Backed by Western nations, Ukraine is confident it could get the US$ 20 billion – one of the biggest assistance programmes -- from the IMF, a United Nations agency which claims to operate with unyielding independence, though Western powers have a stronger say in its decision-making.
In a recent interview with Reuters, Ukraine’s Central Bank Governor Kyrylo Shevchenko said, “The IMF has always acted as Ukraine’s partner during the war.”
Wars and disasters are like honeypots to greedy capitalists. This was the gist of renowned socialist author Naomi Klein’s famous book The Shock Doctrine. She writes, “Not so long ago, disasters were periods of social levelling, rare moments when atomized communities put divisions aside and pulled together. Increasingly, however, disasters are the opposite: they provide windows into a cruel and ruthlessly divided future in which money and race buy survival.”

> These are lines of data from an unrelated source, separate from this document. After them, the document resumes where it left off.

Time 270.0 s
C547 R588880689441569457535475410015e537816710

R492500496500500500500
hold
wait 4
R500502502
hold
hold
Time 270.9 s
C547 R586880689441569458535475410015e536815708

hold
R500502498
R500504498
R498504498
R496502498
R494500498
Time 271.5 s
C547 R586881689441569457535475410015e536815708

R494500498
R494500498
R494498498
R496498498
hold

The beneficiaries of wars and disasters are mostly multinationals and big companies which salivate for profits. In Sri Lanka, it was largely the mighty Chinese companies that rushed to profit from the corruption-ridden post-war reconstruction process.
Applying Klein’s Disaster Capitalism theory to the Ukraine war, big construction companies of the West or from Russia if Ukraine capitulates to Russia must be ready with plans to make profits from the misery of the Ukrainian people. A conservative estimate puts that the rebuilding cost alone will be around US$ 200 billion at the present destruction level.

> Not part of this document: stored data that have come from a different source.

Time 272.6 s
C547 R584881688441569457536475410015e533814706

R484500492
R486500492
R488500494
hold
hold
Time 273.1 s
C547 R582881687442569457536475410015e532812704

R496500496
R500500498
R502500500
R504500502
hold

Already the Western arms industry is making a killing from the Ukraine war. It is not perturbed by warnings that the war is unleashing an international disaster in the form of a global food crisis that could cause economic genocide in poor nations.
When countries were opening up after more than two years of lockdowns due to the Covid-19 pandemic, the last thing the suffering people all over the world want is a war that can disrupt food and fertilizer supply chains, shoot up food and energy prices, and slow down economic growth. But this is exactly what is happening now. The Ukraine war could have been averted, if only the West had set aside its geopolitical agendas, understood Russia’s security worries, and thought altruistically about the welfare of suffering people, especially in vulnerable nations.
Instead of channelling billions of dollars required to bail out nations suffering from economic hardships or alleviate global poverty, the West is pumping money into Ukraine’s war effort. On Wednesday, United States President Joe Biden pledged an additional $3 billion worth of weapons to Ukraine, taking the total US military aid and other assistance to that nation since the start of the war to US$ 50 billion. The amount will be much higher if we were to include the assistance provided by Washington’s western allies. The war chest swells while in the West people complain of the rising cost of living and energy prices. Certainly, food and energy prices would have been much less, if the West had not triggered the war. Yes, the Ukraine war did not start in February this year with Russia’s invasion. It began with the West-engineered 2014 coup which ousted Ukraine’s pro-Kremlin President.
It appears Western leaders have mixed up priorities when they put geopolitics ahead of moves to alleviate hunger and economic hardships.